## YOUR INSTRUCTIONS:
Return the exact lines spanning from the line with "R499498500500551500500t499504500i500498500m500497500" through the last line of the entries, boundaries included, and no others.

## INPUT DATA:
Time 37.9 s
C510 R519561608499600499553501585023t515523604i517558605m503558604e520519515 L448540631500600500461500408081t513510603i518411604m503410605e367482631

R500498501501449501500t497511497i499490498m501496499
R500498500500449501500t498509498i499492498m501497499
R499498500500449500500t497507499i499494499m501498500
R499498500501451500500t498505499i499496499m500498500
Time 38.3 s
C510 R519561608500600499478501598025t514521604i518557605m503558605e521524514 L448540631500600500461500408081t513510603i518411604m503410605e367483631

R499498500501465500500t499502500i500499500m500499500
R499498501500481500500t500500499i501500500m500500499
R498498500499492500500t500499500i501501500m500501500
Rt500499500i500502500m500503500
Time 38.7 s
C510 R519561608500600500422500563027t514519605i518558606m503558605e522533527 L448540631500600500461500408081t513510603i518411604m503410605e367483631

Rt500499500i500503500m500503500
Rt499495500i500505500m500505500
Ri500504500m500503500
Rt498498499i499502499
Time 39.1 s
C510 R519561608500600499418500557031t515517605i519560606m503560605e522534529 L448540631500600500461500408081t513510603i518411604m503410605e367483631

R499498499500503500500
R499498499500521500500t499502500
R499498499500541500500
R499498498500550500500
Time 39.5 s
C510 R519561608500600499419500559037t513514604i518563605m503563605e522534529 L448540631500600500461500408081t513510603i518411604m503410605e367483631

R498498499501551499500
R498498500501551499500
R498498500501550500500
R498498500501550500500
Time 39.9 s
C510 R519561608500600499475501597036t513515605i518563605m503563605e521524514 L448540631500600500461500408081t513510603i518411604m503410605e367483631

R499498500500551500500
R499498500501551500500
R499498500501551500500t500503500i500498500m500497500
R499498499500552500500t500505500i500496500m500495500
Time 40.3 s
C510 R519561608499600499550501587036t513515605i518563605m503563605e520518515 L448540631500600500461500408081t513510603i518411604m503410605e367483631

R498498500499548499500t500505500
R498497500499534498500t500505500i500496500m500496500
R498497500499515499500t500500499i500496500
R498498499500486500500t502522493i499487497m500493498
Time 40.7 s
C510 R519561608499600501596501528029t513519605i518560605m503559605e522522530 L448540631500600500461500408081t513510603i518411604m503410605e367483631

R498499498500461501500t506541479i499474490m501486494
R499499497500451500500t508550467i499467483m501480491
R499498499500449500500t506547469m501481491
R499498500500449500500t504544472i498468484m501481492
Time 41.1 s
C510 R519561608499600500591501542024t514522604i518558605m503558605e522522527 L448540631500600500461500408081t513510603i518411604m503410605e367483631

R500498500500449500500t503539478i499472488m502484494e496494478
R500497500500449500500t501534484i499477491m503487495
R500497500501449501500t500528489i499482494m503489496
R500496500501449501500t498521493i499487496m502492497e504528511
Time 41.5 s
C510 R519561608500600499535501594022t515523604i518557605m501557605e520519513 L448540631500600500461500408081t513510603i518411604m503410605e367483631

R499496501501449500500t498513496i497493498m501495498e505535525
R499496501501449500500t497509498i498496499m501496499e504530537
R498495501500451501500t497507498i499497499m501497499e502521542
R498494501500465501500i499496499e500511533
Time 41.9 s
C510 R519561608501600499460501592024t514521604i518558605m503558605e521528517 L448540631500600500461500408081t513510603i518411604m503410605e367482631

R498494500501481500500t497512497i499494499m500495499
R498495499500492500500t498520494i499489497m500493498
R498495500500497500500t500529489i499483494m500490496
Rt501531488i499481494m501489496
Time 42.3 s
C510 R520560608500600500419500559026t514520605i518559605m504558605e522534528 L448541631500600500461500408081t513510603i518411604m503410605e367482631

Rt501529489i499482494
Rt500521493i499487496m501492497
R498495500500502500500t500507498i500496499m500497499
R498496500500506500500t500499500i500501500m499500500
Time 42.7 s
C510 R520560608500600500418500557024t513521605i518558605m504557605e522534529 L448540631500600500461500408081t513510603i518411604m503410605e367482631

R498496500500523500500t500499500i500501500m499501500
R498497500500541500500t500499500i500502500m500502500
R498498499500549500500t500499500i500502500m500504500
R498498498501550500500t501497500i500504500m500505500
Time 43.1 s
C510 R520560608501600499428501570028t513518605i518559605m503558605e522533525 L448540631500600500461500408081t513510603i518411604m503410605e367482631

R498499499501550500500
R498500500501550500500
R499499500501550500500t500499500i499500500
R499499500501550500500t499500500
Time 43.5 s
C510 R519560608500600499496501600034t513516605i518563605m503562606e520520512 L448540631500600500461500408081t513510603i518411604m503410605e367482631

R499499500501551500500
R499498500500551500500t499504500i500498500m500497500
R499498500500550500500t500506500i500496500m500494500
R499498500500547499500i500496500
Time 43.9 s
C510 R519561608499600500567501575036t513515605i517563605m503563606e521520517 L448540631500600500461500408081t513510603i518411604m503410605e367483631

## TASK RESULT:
R499498500500551500500t499504500i500498500m500497500
R499498500500550500500t500506500i500496500m500494500
R499498500500547499500i500496500
Time 43.9 s
C510 R519561608499600500567501575036t513515605i517563605m503563606e521520517 L448540631500600500461500408081t513510603i518411604m503410605e367483631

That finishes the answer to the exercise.